La mostra conclude il suo lungo percorso affrontando un tema cruciale, quello della violenza dell’uomo
sull’uomo e dell’uomo sulla natura. Conquistatore del mondo, l’uomo, come altri animali presenta infatti
aspetti meno “nobili”: come la xenofobia, la competizione, la violenza. La storia umana è costellata
di genocidi e da terribili atti di violenza etnica, ma l’uccisione di membri della stessa specie è stata
documentata anche tra gli animali.
E poi la violenza dell’uomo sulla natura, la manipolazione, lo sfruttamento delle risorse: tutti temi
che toccano direttamente il nostro futuro e che ci impongono una riflessione attenta.
In un allestimento fortemente emotivo, che alterna la riproduzione di scene rupestri di guerra alla grafica
degli anni Novanta sui temi della globalizzazione, dei diritti umani, della guerra, troviamo le serigrafie
dell’artista americana Luba Lukova “Peace” e quelle della serie ”Crime”, che si alternano a storiche
lance in ferro e legno, scudi in stoffa e vimini, coltelli e altri strumenti bellici delle diverse tribù del Congo,
e ancora ad armi per la caccia all’uomo e un cranio-trofeo della Nuova Guinea.
Un exhibit interattivo ideato da Fabrica ci mostra la distribuzione nel tempo e nello spazio di esempi
di violenza etnica e di genocidi del passato, mentre a ricordare il nostro distorto rapporto con la natura,
ecco il filmato di Cisca Bogman “Run astore” sui rifiuti in plastica sulle spiagge, un cappello di castoro
del XVII secolo che l’alta società inglese indossava su ordine di Carlo I d’Inghilterra, contribuendo alla
distruzione della specie e ancora testimonianze degli ecocidi moderni accanto all’esposizione di 10
affascinanti serigrafie di Andy Warhol del 1983 sulle specie animali in estinzione, prestate dalla Feldman
Gallery di New York, e a due exhibit artistici e interattivi – di Eva Sutton ed Enrico Tommaso De Paris
– “Hybridis” e “Cromosoma” sulla manipolazione genetica cui guarda la società moderna.
Quale sarà il futuro dell’umanità? L’interrogativo resta ma se non comprendiamo le nostra storia
e il posto dell’uomo nella natura non potremo capire neppure le ragioni del rispetto dell’ambiente
e degli altri esseri umani e dunque trovare le chiavi della nostra continuità.
“A dispetto delle molteplici e affascinanti differenze riscontrabili nelle diverse regioni e nelle varie società –
scrive Morris - le migliaia di milioni di esseri umani viventi condividono un’eredità genetica sostanzialmente
identica.
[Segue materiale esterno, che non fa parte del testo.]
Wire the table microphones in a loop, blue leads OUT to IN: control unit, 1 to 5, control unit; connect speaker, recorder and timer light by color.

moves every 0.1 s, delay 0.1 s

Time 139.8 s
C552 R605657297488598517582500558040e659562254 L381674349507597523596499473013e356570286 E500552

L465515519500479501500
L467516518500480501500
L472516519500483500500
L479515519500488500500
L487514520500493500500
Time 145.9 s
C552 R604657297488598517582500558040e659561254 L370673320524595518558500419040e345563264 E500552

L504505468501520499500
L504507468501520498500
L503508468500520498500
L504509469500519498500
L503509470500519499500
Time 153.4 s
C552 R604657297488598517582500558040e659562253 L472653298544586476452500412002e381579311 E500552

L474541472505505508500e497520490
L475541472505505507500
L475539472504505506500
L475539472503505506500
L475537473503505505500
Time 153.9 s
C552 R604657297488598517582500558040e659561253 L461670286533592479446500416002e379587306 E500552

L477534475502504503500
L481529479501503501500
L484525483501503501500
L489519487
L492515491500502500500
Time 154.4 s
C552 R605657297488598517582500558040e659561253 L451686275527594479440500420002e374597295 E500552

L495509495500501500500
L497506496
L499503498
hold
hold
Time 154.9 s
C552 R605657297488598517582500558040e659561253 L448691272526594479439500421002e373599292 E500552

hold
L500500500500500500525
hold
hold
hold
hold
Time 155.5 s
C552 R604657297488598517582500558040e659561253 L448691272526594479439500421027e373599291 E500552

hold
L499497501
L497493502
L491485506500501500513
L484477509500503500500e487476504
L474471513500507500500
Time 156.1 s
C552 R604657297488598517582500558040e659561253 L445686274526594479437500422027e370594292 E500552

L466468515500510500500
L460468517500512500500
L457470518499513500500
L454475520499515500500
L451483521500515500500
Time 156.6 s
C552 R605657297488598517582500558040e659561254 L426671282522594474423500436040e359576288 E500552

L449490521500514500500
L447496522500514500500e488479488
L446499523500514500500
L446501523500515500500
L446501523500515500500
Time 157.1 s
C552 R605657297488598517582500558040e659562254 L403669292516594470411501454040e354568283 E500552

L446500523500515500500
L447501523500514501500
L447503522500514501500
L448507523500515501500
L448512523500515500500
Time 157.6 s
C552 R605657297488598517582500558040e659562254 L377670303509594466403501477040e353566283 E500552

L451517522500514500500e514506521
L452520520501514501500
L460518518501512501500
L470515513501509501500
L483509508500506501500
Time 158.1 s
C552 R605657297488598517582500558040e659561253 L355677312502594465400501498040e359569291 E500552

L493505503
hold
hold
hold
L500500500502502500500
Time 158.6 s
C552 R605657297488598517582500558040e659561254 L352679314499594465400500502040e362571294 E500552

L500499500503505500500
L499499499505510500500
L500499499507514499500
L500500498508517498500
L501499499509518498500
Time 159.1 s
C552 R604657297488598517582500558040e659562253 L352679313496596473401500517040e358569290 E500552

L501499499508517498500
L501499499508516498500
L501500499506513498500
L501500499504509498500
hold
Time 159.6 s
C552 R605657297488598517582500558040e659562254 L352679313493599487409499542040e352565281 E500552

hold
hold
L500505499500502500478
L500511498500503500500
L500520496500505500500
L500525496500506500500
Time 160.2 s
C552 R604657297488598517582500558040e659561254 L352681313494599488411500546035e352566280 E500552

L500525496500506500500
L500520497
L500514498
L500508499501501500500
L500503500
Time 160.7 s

Possiamo indossare cappelli differenti, ma tutti mostriamo lo stesso sorriso; possiamo parlare
lingue diverse, ma tutte queste si rifanno a una comune radice grammaticale; possiamo celebrare cerimonie
nuziali differenti, ma tutti ci innamoriamo.
Nonostante le diversità del colore della pelle, delle credenze religiose e dei rituali sociali, da un punto
di vista biologico siamo sorprendentemente simili l’uno all’altro”: SCIMMIE NUDE.